Shafikov vs. Mukhlis
As usual the 5’5” Shafikov was giving away a lot in height and reach and the Indonesian tried to use those advantages to box on the outside. He showed plenty of movement and a quick jab but Shafikov just kept tacking him down and scored with some hard southpaw lefts before the end of the round. Mukhlis just could not stop the advance of Shafikov and the little Russian was ducking under the Indonesian punches and driving him back. A three punch combination landed from Shafikov but apart from the fist left to the body they did not connect fully but as Mukhlis was going back he was off balance and went down. Mukhlis bitterly disputed that it was a knockdown and it looked for a moment as though he was so disgusted he was not going to resume the action but Shafikov denied him that option by launching and attack the moment the eight count was completed. Shafikov drove Mukhlis back with hard punches to head and body with Mukhlis throwing sweeping lefts and rights but making no impression on the little “Djingis Khan”. In the third they exchanged vicious head punches with Mukhlis briefly driving Shafikov back. That was temporary and soon Shafikov was walking forward landing punch after punch to the head of Mukhlis and after a combination finished off with a left to the chin Mukhlis just raised an arm and walked away the referee followed him and asked him if he wanted to continue but Mukhlis was finished for the night. The 30-yerar-old Russian was supposed to have been challenging Mickey Bey for the IBF title but Bey relinquished the title and there was no way to arrange an alternative title fight.
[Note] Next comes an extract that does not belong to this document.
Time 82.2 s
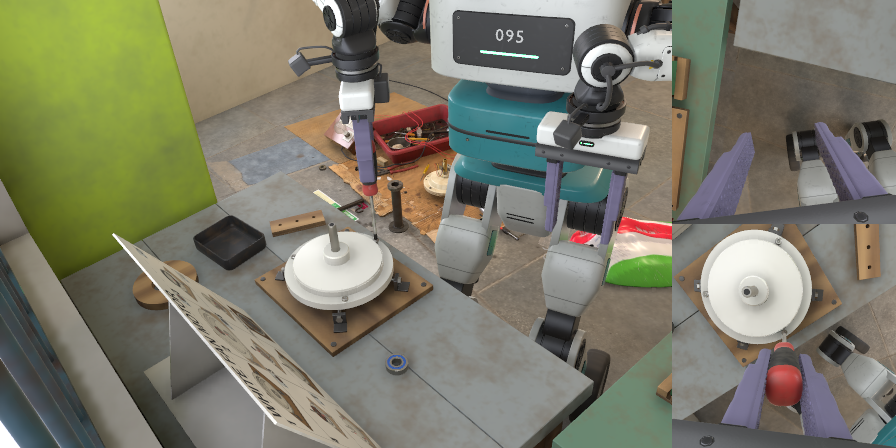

His only loss was to Miguel Vasquez for the IBF title in February last year and hopefully he will get a shot at the vacant title in his next fight. Mukhlis, 28, was stopped in five rounds by Takashi Uchiyama in a challenge for the WBA title in 2010. He had since gone 4-1-1 in domestic fights.
Ramirez vs. Yoshida
Ramirez extends his winning run with stoppage of JBC No 10 Yoshida. The US Olympian simply punished Yoshida throught the first three rounds and did such a good job that Yoshida’s corner retired their man after the third round ended. The tall 22-year-old from California has 12 wins by KO/TKO including 8 wins that way in his last 9 fights. He has oodles of talent and will be a force in the division next year. Yoshida, 31, is 4-5 in his last 9 fights and this is his sixth loss by KO/TKO.
Tso vs. Khunkhiri
Tso too good for poor Thai opponent. Over the first three rounds Tso was able to connect time and again with hard combinations and was just too fast and powerful. In the fourth he drove Khunkhir to a corner and unloaded to head and body. The Thai escaped but only briefly and another series of hard punches up and down from Tso saw the fight halted. The 28-year-old Hong Kong based southpaw is rated WBO 4/IBF 6(5)/WBA 7 despite the absence of anything remotely close to a rated fighter in his list of victim and last time out he in March he just squeezed by Filipino Mike Enriquez. Khunkhir is 4-7 in his last 11 fights.